Lotharingia/Lorraine; or, Justice in Europe.
Here’s an interesting object from post-Charlemagne Europe, a crystal glass cut with the story of Susannah and the Elders from the Old Testament—given to his unjustly accused wife by Lothair, one of Charlemagne’s three heirs. MacGregor’s implication, in the podcast, is that had Lothair succeeded in getting rid of his wife—instead of having to apologize for mistrusting her and to take her back, which he did with the gift of this crystal—European history would be totally different, because there would be Spain, France, Lorraine, and Germany instead of the countries we now know. (Belgium, and probably the Netherlands, would have been part of Lorraine.) The moral of the story: royal divorces are bad news, no matter which way they go.
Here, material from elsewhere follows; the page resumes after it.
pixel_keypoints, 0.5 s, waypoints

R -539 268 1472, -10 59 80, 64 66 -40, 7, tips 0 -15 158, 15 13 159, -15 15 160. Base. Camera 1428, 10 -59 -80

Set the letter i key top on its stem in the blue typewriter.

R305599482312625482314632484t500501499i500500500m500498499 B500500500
Charlemagne had put together the biggest European kingdom/empire since the fall of Rome, by early 800. He was king of the Franks, ruled from what’s now France, and I believe his language was related to modern French. But like so many good-sized kingdoms briefly assembled by a powerful warlord, it fell apart soon after he died; he split it three ways among his heirs, France to Louis the Bold, Germany to Charles the Bald, and the middle stuff to Lothair the Cuckold. (I’m just making those names up.) Lothair said he was a cuckold because his wife hadn’t given him a male heir, which was going to give his neighbors a chance to snap up his land when he died or weakened; like Henry VIII, he was hoping to get rid of her and try again with another wife. His torturers even got her to confess she had committed incest with her own brother, that’s why the marriage had to be canceled. But she appealed to the pope, who told Lothair to take her back; and not being ready to go the whole Henry VIII route, he did so, making up with this gift. France and Germany ripped his kingdom apart and fought about it for the next 1100 years; his name survives in the Lorraine of Alsace-Lorraine, that is the Rhineland.
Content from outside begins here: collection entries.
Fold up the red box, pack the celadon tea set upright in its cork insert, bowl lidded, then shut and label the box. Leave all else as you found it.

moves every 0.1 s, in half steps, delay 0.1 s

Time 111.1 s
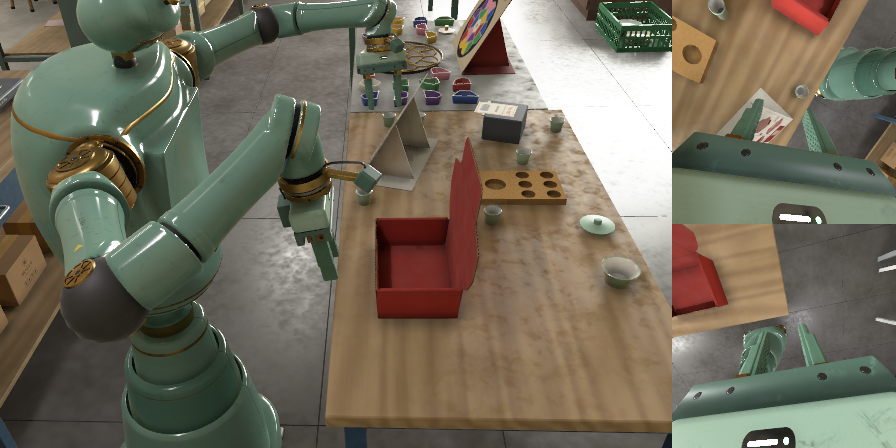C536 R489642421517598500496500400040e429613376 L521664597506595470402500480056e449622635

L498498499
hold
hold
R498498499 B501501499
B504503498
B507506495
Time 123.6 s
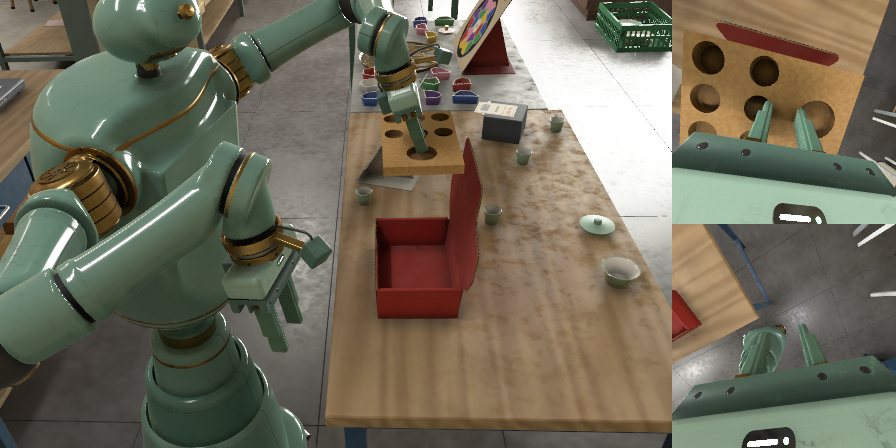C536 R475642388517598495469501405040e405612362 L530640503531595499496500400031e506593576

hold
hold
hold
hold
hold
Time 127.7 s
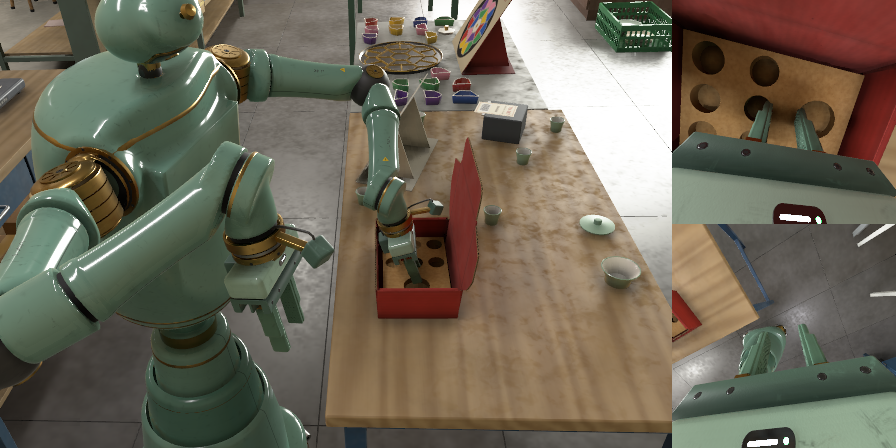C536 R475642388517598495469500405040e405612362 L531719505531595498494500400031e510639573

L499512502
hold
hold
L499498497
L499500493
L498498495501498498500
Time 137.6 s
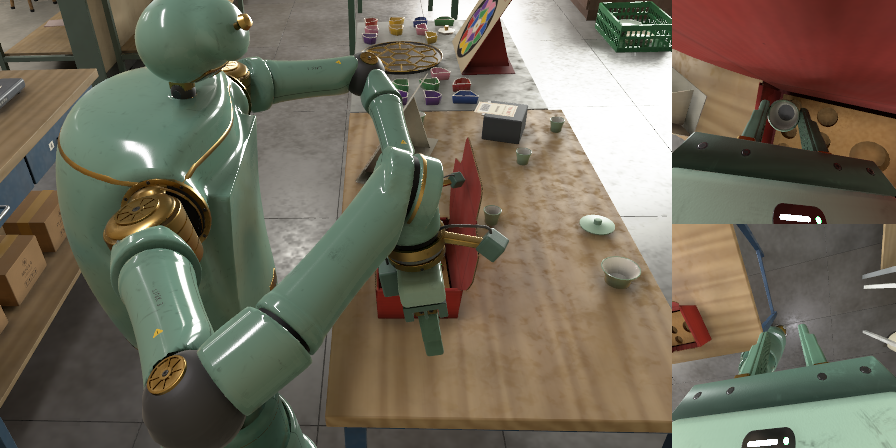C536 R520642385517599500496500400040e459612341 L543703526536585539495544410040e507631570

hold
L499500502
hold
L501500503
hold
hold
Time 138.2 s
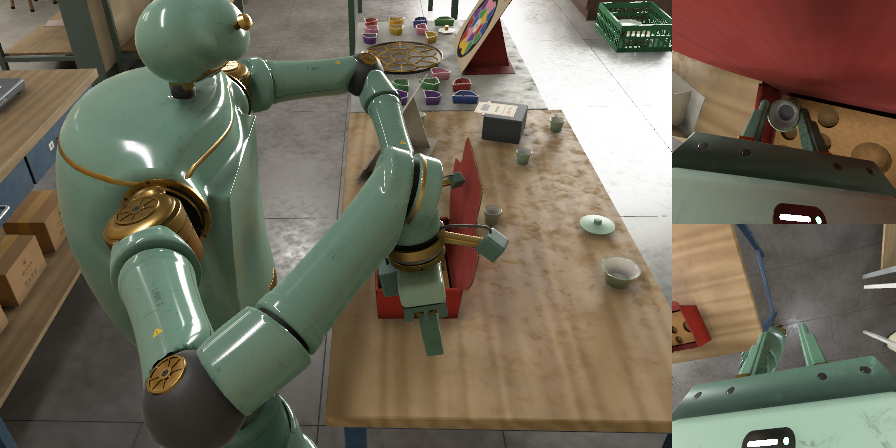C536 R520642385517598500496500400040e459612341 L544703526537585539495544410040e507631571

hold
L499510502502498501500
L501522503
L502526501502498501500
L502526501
The Susanna story is about a woman who is falsely accused of being a lewd person, and how the crafty lawyer turns the tables on her accusers and defends her honor. Unlike the well-known opera on the story about McCarthyism, the real version is a courtroom drama, about law. MacGregor reads the gift of this crystal as being Lothair’s testament to his wife, to the pope, to all of Europe: law is mightier than any king or kingdom; the king must be subject to the law. Which was probably a new idea in Europe at the time; and one with quite a bit of traction.